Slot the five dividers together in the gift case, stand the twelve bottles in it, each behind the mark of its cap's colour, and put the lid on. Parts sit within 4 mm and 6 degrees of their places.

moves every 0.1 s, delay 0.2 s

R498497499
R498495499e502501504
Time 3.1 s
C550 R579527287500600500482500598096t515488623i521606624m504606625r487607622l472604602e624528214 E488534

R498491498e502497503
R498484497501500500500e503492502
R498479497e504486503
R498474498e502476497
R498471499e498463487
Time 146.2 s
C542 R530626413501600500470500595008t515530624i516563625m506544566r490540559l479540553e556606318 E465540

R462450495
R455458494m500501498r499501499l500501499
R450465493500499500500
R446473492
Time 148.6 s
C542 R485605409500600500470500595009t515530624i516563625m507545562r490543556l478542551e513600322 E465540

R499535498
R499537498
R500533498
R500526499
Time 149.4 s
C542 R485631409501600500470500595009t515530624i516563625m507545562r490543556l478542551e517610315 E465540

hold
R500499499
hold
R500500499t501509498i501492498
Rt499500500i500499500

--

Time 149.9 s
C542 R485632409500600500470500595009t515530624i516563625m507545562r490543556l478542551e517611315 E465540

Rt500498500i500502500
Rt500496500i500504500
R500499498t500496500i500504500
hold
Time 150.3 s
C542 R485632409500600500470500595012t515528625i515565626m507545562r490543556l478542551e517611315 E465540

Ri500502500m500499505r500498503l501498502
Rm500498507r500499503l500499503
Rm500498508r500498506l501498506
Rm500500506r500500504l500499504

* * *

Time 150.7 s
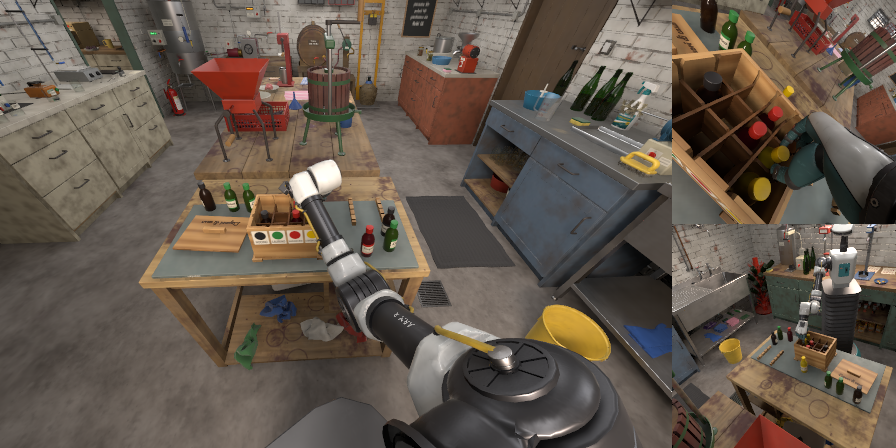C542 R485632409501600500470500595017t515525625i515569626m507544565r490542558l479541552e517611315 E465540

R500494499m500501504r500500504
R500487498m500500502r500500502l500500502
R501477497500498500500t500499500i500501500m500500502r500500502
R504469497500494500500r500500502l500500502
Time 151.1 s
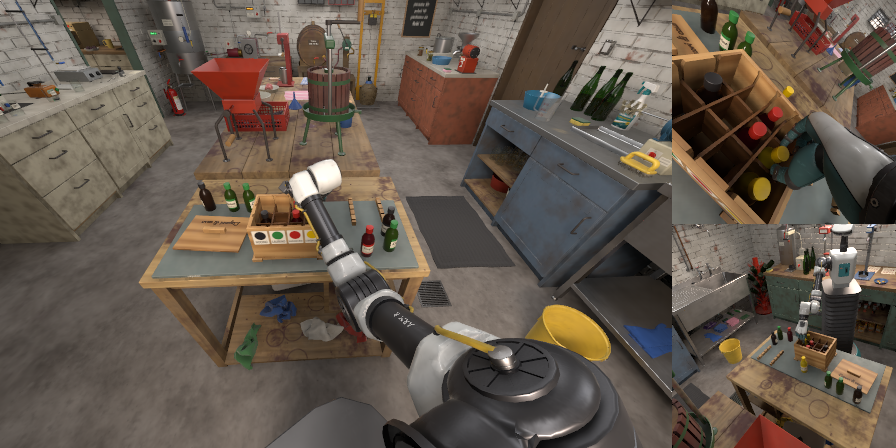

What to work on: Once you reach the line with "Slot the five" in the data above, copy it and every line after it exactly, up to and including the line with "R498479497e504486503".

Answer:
Slot the five dividers together in the gift case, stand the twelve bottles in it, each behind the mark of its cap's colour, and put the lid on. Parts sit within 4 mm and 6 degrees of their places.

moves every 0.1 s, delay 0.2 s

R498497499
R498495499e502501504
Time 3.1 s
C550 R579527287500600500482500598096t515488623i521606624m504606625r487607622l472604602e624528214 E488534

R498491498e502497503
R498484497501500500500e503492502
R498479497e504486503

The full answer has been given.